Is that not adorable? I love that someone was worried about the hawk and called the police about it. I am not sure what they expected the police to do, but their heart was in the right place.

And that last line about him being “quiet and enjoying dinner” really tickles my funnybone. What a charming way to put it.

I picture a hawk sitting in a tree wearing a bib and eating a Lean Cuisine with a knife and fork, smoking a pipe, and reading the paper. The police show up and he looks down, mildly irritated at the interruption to his “me” time.

“Sorry to interrupt you, sir, but can we ask you a few questions?
“Certainly. Is there a problem, officer?”
“Well, someone reported noise coming from this area and we just wanted to see if everything was OK?”
“Oh, I am so sorry. I did make a bit of a fuss earlier but it was just because I burned my tongue on my Lean Cuisine. Guess I should have let it cool down longer. ”
“No problem, sir. Just remember to poke a hole in the wrapped to let the steam out and wait a few minute next time. Sorry to bother you!”

I have a neato imagination, don’t I?

Finally, I have a fun little video that is not quite what it purports to be.

It starts off looking like a potentially real documentary. Then, it seems like a fake documentary done for comedic effect, albeit an oddly subtle one.

But what it really is, I have concluded, is an excuse to show off some fairly well executed video edit type special effects to make it look like there are some seriously insane carnival rides out there and see if anyone will rise to the bait and think they were real.

And I will admit, I was fooled at first, but come on. If you can’t figure out that this could not possibly be real when they talk about a ride that takes 45 hours, you are clearly clue deficient.
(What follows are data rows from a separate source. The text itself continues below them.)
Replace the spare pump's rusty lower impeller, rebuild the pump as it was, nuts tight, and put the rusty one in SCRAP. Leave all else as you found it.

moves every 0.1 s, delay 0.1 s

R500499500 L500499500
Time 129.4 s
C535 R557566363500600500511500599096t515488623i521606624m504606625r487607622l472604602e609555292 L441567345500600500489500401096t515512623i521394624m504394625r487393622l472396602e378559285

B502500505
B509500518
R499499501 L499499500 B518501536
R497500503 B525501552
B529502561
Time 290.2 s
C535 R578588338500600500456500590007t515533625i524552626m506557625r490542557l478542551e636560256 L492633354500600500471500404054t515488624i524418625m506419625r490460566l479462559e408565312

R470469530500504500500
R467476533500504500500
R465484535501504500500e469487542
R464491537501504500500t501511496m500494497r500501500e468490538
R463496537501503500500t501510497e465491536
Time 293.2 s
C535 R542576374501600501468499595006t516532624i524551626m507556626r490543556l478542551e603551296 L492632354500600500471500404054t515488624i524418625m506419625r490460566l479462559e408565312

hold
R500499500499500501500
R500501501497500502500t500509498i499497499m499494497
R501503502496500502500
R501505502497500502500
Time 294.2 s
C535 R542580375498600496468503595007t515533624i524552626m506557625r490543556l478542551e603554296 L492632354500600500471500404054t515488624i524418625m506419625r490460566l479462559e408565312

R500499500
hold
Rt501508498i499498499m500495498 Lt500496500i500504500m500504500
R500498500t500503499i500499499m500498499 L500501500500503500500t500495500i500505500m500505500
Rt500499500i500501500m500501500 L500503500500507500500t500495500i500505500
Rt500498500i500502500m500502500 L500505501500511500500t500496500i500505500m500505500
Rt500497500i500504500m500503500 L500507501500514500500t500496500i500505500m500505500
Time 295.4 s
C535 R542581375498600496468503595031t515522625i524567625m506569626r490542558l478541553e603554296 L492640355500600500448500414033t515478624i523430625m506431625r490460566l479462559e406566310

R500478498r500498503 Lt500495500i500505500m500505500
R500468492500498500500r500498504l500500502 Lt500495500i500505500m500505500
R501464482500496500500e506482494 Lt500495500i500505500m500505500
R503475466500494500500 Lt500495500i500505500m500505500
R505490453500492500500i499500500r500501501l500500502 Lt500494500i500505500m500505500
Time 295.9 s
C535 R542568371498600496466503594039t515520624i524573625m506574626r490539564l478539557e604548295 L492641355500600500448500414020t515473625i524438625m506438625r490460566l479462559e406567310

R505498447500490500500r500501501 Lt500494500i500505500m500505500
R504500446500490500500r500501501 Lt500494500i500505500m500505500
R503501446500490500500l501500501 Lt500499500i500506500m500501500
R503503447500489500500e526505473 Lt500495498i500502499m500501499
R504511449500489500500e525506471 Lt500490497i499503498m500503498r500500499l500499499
I admit, I really love that last one, the Steam Cannon Catapult. I just love the way it looks. There is an elegance to the various tracks tapering off into the sky in different directions that appeals to me.

And I love the line about it causing people to “readjust key goals and life aspirations”. That is some very good comedy writing, because it is so understated and yet it implies so much.

Well that’s it for today, folks! Tune in tomorrow for more of whatever it is that feels like coming out of my head and wriggling through the wires into your brains that day.

But, you know, not in a creepy way.

One thought on “Still more stuff

  1. Vespertiliologist? Well, maybe… but that could also be someone who studies just the family Vespertilionidae (Vesper bats, aka plain-nosed bats), which is only about 1/3 of the bat species. Other suggestions I found are “chiropterist” and “chiropterologist”, based on the order Chiroptera, which includes all bats.